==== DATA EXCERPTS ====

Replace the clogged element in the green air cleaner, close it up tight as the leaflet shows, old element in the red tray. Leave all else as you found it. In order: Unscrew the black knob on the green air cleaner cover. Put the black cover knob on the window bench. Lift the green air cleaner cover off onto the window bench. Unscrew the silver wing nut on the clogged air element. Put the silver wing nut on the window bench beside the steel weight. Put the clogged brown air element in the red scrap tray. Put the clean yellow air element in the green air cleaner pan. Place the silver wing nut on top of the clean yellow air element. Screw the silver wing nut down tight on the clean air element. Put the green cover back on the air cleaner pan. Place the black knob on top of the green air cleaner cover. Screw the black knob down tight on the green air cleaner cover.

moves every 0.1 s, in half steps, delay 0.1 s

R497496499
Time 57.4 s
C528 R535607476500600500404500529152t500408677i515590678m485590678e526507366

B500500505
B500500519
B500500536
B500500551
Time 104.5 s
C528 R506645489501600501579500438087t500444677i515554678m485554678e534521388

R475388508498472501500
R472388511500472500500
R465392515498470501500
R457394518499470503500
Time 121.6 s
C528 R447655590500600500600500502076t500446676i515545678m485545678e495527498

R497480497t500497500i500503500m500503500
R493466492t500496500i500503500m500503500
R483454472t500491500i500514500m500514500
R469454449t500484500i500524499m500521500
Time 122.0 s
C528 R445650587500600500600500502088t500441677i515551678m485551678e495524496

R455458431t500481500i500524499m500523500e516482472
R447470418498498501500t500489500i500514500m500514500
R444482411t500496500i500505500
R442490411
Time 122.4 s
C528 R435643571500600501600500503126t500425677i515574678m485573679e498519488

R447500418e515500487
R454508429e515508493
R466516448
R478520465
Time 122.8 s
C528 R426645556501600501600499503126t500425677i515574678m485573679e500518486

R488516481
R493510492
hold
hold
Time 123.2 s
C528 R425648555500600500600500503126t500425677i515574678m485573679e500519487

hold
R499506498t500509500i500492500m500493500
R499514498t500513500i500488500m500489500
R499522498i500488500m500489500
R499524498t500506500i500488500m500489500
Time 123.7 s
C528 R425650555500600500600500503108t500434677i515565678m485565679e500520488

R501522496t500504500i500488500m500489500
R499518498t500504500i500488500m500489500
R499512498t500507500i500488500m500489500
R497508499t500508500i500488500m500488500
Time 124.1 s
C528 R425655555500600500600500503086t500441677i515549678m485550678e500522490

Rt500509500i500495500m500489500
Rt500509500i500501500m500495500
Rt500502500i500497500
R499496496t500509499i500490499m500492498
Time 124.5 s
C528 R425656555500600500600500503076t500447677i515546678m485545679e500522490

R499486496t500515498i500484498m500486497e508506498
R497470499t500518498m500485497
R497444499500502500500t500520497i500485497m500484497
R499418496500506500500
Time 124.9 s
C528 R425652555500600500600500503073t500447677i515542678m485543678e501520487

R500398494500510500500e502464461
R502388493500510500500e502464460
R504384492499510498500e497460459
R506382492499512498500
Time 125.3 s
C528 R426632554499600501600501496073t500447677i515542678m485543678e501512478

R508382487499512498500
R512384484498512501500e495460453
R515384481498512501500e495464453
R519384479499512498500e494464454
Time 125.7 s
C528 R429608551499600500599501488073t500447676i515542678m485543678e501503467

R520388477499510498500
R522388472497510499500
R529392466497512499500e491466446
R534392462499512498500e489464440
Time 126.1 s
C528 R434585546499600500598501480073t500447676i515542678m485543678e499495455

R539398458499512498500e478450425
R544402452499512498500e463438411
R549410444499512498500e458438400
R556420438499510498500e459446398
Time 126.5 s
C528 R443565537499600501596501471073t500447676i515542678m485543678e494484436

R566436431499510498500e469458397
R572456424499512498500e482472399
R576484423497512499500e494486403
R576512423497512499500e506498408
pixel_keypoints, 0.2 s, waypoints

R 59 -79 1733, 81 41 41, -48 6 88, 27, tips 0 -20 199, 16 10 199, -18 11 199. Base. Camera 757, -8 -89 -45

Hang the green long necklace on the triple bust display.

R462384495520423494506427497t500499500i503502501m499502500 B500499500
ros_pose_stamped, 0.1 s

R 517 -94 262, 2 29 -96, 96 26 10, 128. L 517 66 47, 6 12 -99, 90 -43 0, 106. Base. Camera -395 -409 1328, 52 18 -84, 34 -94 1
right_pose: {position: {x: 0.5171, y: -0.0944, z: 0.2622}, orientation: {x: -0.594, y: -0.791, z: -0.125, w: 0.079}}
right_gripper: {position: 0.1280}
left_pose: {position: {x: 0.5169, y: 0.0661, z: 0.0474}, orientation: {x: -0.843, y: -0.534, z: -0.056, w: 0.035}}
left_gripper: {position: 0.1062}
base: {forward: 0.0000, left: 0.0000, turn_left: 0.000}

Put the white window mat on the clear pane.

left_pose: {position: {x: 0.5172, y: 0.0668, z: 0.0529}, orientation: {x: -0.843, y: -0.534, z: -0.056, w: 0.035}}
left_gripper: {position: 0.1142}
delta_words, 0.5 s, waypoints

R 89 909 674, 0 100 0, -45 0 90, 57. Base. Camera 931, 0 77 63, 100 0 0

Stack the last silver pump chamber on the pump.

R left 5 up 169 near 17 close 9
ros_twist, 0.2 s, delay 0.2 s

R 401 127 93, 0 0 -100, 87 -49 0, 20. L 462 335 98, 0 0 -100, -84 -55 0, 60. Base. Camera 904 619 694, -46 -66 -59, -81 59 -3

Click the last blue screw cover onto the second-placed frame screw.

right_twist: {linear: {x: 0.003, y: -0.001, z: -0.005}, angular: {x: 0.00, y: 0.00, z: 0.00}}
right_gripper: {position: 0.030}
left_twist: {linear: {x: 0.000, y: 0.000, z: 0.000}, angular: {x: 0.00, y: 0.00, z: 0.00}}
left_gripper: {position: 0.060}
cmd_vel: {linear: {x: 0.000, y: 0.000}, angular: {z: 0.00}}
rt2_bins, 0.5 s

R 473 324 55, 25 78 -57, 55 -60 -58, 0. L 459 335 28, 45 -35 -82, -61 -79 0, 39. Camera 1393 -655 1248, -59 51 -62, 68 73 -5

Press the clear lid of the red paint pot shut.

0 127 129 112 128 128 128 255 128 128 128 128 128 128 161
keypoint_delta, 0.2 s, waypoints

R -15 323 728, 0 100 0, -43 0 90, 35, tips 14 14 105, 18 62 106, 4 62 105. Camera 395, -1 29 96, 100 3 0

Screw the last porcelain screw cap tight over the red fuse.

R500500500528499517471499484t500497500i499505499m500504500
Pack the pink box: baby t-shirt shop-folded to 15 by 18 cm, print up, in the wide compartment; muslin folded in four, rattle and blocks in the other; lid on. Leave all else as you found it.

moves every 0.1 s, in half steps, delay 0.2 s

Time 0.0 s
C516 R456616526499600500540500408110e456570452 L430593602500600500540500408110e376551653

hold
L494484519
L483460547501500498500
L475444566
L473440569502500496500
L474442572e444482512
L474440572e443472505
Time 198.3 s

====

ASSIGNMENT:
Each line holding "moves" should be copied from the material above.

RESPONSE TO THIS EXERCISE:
moves every 0.1 s, in half steps, delay 0.1 s
moves every 0.1 s, in half steps, delay 0.2 s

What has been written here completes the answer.